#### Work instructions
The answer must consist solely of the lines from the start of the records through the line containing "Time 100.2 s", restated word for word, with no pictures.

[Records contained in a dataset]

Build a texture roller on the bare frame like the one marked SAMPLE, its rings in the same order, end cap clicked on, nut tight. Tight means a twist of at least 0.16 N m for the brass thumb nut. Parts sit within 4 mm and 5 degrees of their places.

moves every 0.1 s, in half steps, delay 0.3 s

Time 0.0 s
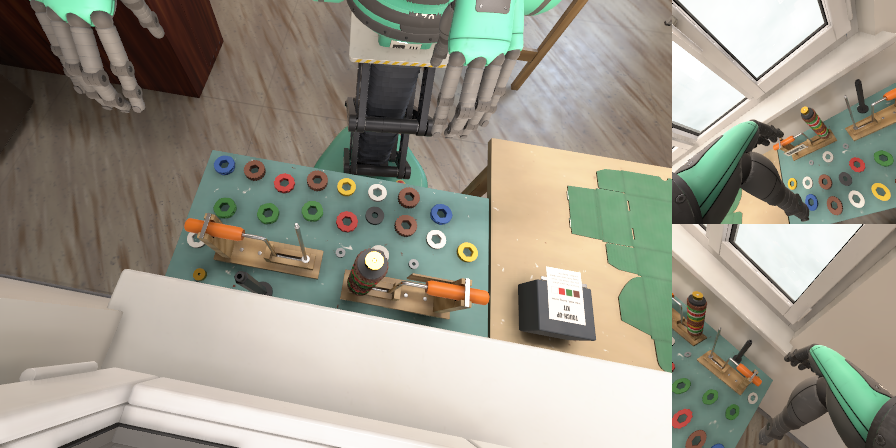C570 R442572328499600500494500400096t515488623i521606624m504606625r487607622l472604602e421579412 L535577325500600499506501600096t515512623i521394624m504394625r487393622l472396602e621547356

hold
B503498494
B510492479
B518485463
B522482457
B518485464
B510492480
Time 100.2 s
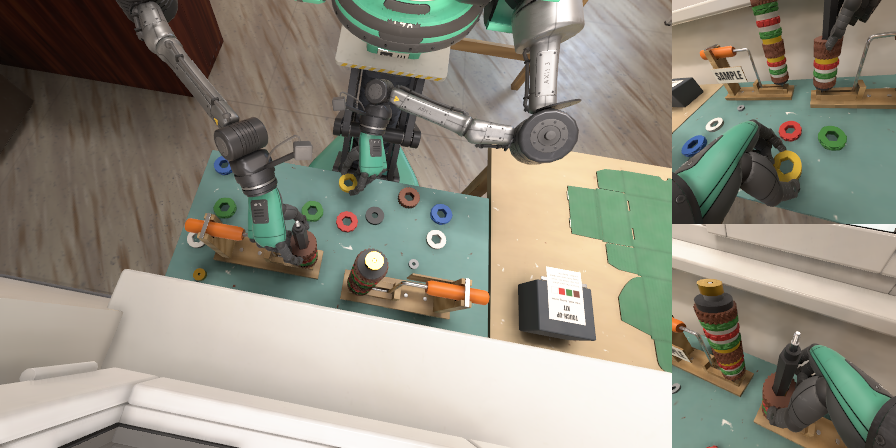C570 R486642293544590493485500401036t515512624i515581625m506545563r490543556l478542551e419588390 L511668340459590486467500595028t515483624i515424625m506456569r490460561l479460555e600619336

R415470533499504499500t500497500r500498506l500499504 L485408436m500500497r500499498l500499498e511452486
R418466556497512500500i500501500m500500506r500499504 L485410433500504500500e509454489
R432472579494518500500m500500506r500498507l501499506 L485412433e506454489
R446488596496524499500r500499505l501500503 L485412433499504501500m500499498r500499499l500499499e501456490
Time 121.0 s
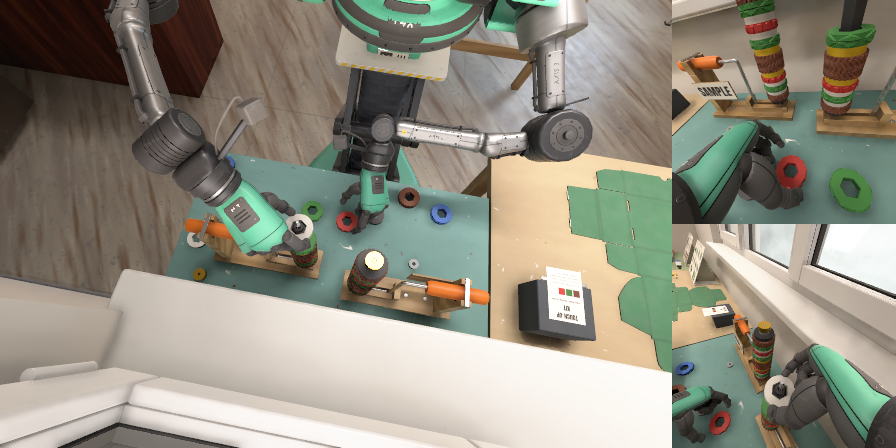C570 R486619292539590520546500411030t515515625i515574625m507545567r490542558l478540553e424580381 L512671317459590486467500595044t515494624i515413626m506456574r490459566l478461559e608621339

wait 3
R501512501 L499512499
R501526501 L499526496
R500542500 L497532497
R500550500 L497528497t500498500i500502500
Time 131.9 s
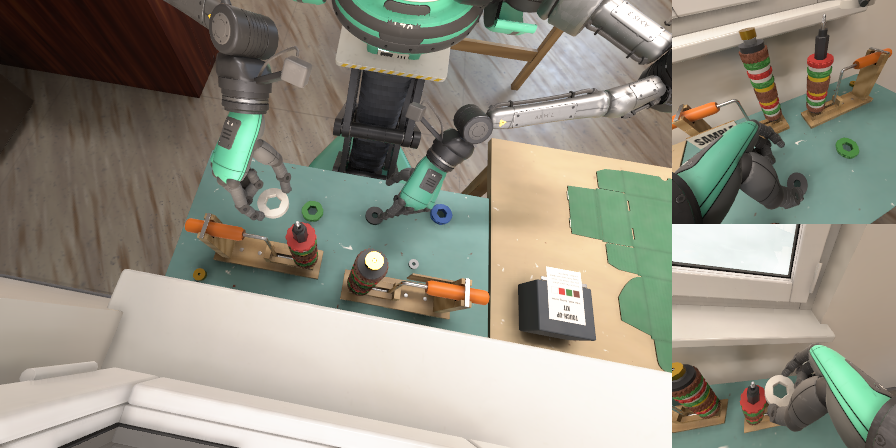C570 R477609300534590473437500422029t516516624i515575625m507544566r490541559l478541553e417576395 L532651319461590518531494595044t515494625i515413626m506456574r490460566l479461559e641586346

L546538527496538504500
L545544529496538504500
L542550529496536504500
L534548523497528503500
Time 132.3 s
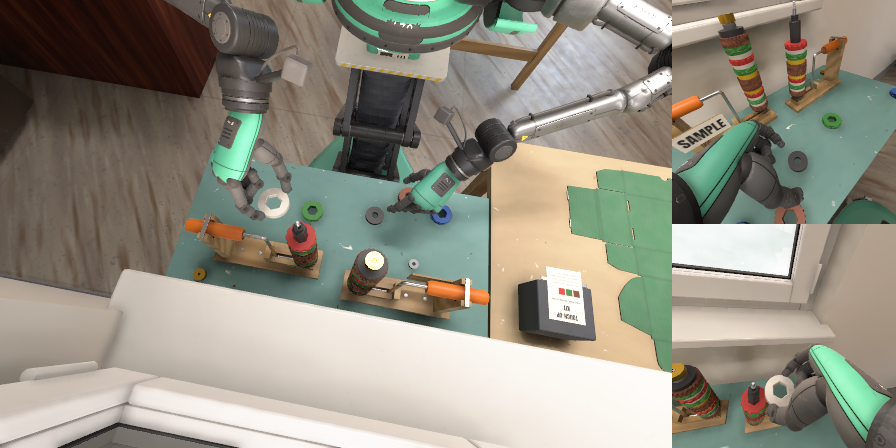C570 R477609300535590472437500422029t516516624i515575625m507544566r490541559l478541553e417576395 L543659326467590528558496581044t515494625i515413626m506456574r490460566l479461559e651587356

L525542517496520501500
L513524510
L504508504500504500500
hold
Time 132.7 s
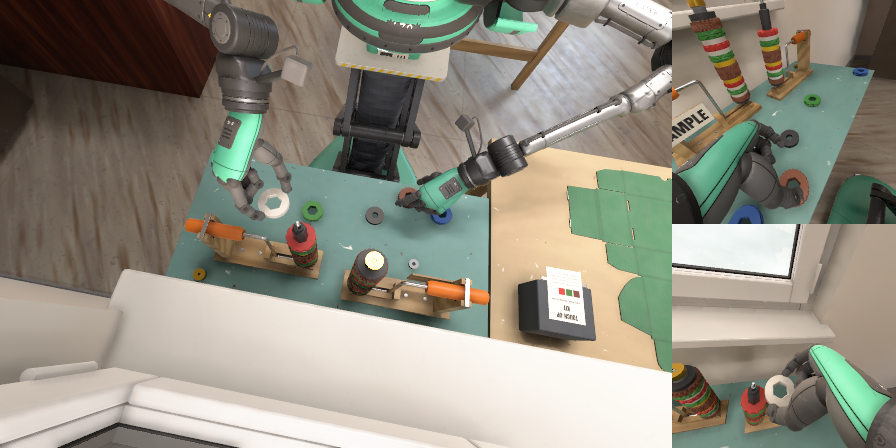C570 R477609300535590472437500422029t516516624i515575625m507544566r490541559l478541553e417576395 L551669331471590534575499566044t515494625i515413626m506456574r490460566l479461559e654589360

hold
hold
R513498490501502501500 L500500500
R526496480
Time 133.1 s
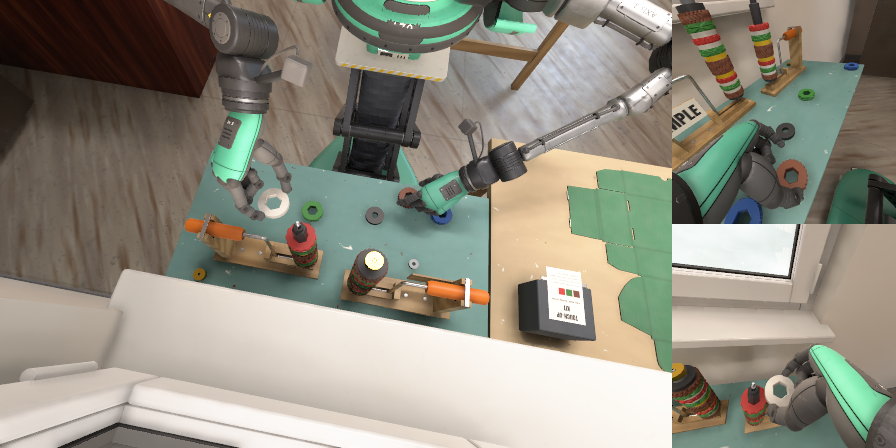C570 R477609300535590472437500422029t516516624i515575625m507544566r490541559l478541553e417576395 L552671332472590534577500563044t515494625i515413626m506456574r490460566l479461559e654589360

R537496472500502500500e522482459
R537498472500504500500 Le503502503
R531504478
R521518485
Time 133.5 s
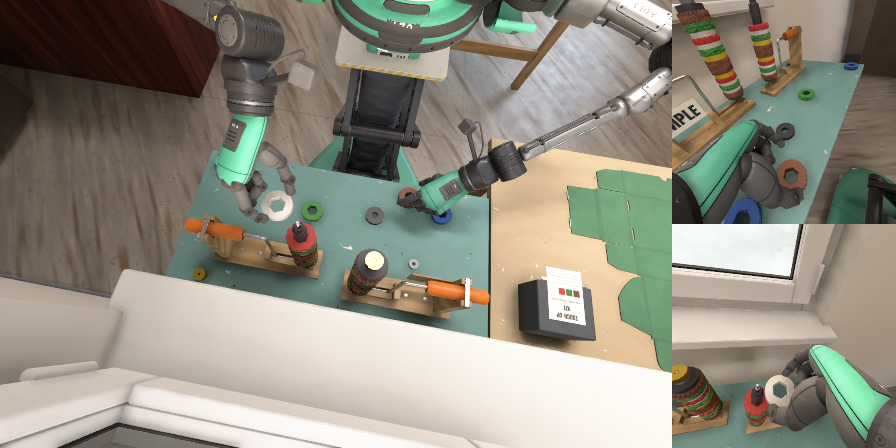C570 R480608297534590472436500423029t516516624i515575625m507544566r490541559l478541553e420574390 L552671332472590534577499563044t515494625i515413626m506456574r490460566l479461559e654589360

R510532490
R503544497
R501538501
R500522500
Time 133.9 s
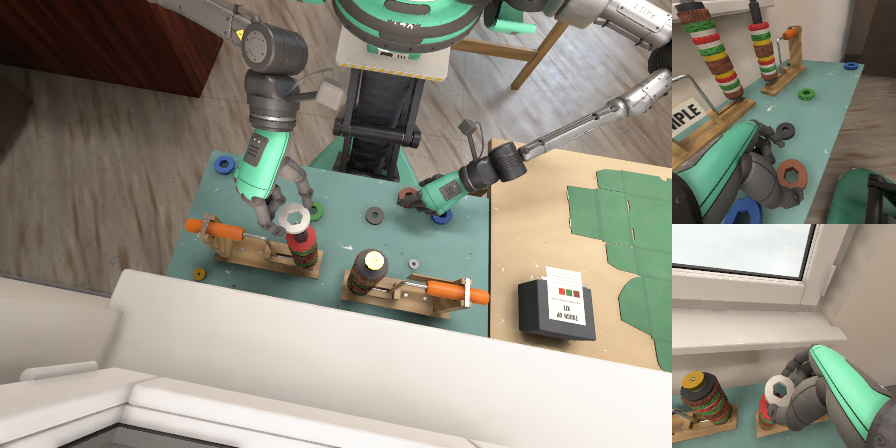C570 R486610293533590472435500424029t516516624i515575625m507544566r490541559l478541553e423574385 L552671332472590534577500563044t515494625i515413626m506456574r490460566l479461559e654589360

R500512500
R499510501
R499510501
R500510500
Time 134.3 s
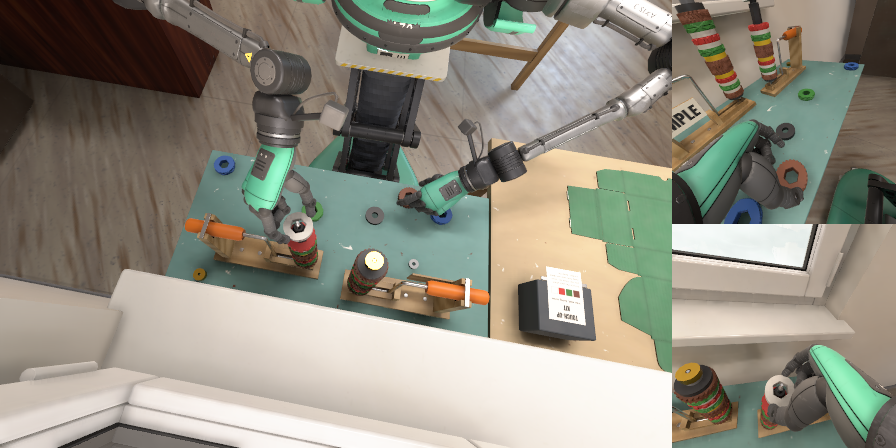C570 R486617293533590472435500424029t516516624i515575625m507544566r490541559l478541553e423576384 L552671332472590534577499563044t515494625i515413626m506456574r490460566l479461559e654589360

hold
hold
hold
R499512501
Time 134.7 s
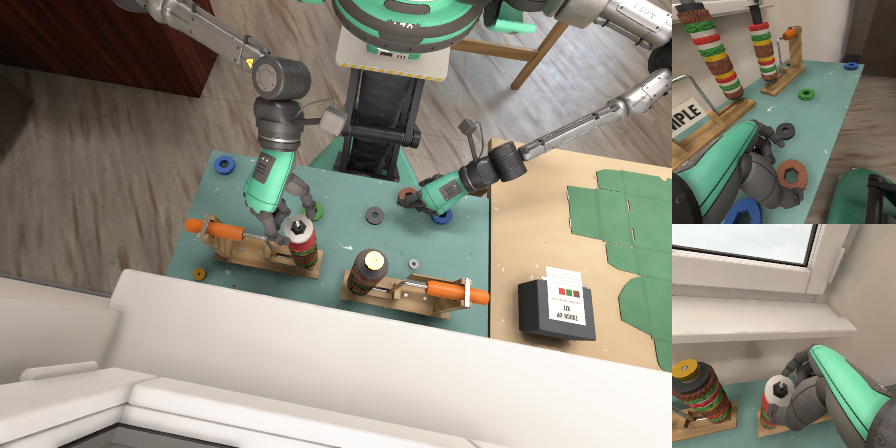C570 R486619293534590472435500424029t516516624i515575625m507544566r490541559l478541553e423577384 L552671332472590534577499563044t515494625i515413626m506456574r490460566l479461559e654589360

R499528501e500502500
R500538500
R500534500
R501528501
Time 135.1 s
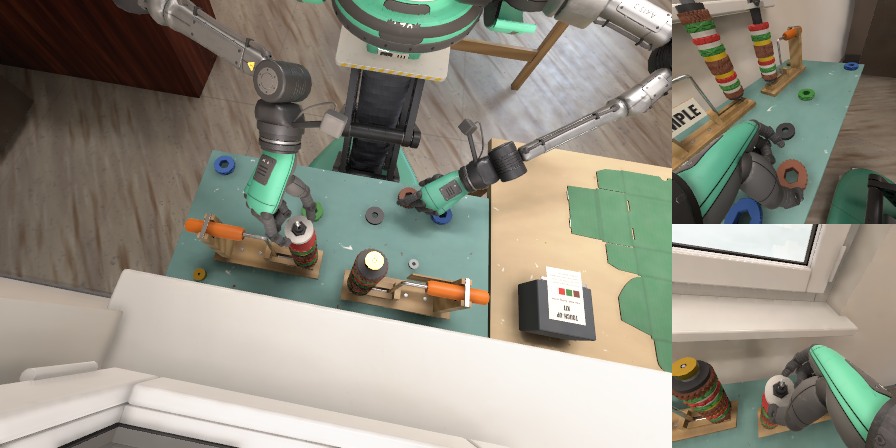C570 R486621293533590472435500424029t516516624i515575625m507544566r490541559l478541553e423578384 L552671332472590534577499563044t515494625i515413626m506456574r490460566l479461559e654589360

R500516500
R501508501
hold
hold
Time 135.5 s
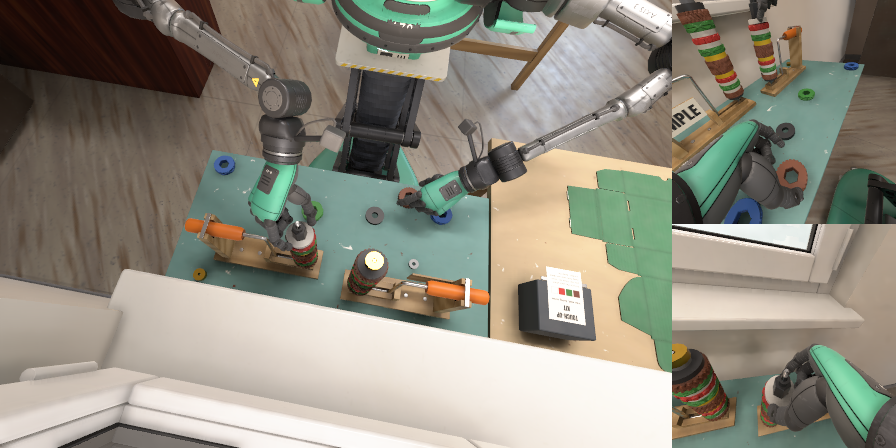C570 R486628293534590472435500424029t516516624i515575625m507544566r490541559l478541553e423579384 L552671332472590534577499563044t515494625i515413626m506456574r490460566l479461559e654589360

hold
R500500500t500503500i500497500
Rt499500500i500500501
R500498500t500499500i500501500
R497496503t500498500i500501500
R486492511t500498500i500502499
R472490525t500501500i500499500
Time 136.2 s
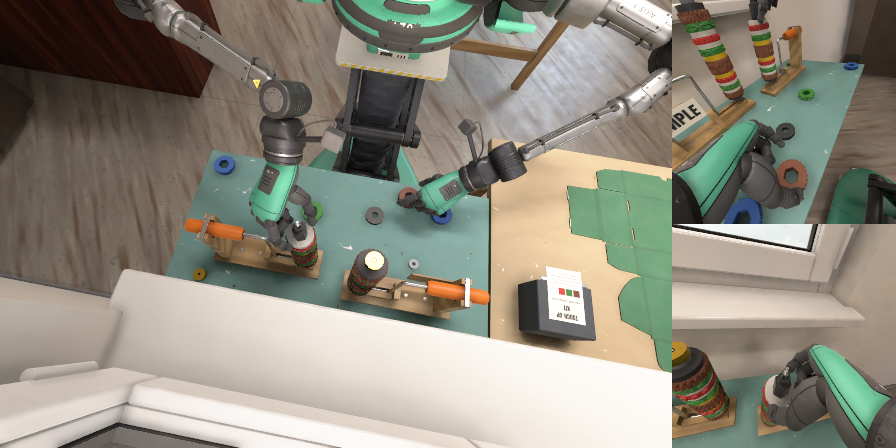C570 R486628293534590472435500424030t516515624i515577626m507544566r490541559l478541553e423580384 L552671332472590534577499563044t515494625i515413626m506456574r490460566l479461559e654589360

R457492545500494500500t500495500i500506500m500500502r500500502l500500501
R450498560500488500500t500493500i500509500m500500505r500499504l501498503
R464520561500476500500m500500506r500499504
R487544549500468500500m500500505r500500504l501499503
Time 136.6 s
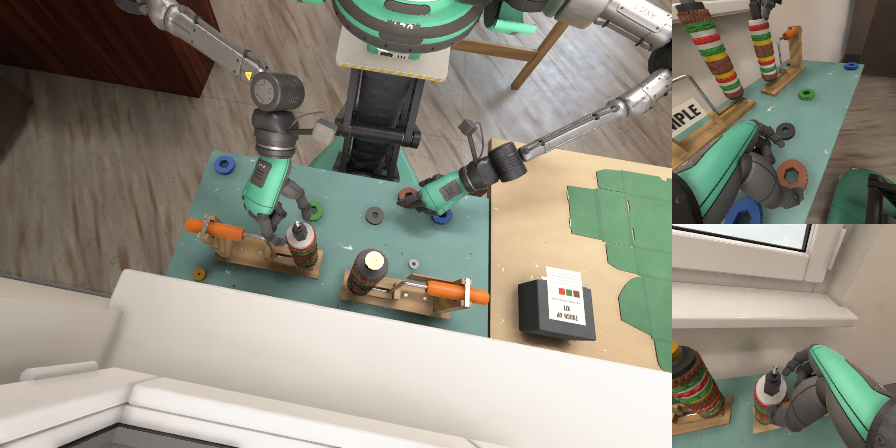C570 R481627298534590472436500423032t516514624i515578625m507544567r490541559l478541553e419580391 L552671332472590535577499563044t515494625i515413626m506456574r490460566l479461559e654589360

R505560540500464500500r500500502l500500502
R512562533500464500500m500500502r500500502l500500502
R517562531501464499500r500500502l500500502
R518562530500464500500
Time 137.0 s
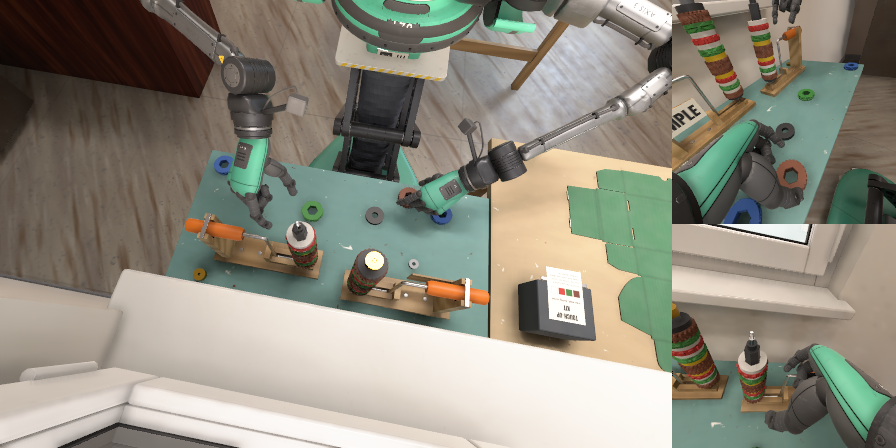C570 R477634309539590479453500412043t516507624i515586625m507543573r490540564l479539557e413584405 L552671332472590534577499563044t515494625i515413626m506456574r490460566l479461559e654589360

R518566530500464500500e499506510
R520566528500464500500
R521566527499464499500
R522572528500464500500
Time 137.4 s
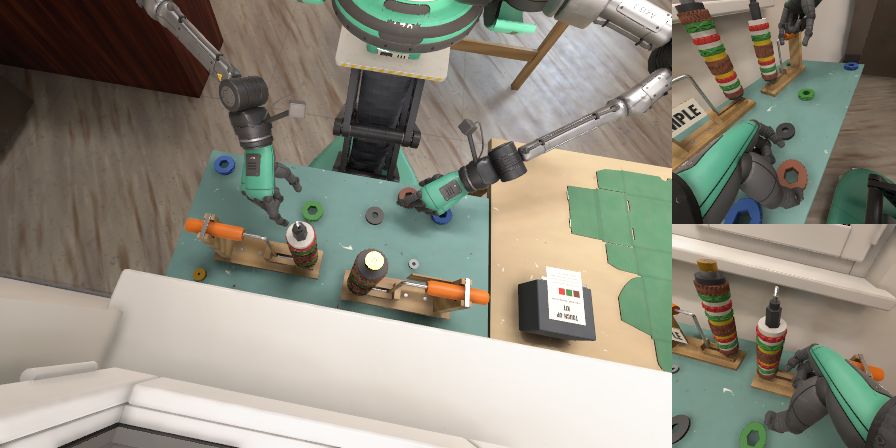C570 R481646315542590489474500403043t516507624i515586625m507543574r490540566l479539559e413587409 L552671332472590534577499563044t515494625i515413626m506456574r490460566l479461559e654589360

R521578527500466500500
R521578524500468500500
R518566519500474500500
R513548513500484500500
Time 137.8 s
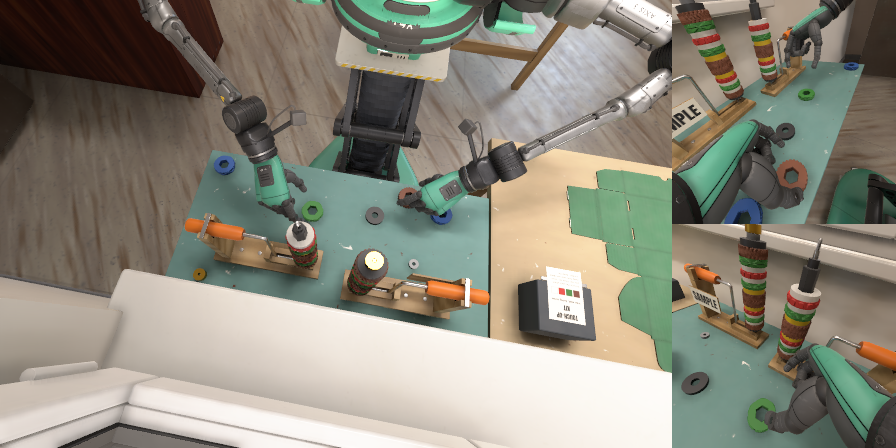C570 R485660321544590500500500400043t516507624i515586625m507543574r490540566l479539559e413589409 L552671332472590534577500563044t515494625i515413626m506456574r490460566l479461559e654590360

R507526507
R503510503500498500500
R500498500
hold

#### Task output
Build a texture roller on the bare frame like the one marked SAMPLE, its rings in the same order, end cap clicked on, nut tight. Tight means a twist of at least 0.16 N m for the brass thumb nut. Parts sit within 4 mm and 5 degrees of their places.

moves every 0.1 s, in half steps, delay 0.3 s

Time 0.0 s
C570 R442572328499600500494500400096t515488623i521606624m504606625r487607622l472604602e421579412 L535577325500600499506501600096t515512623i521394624m504394625r487393622l472396602e621547356

hold
B503498494
B510492479
B518485463
B522482457
B518485464
B510492480
Time 100.2 s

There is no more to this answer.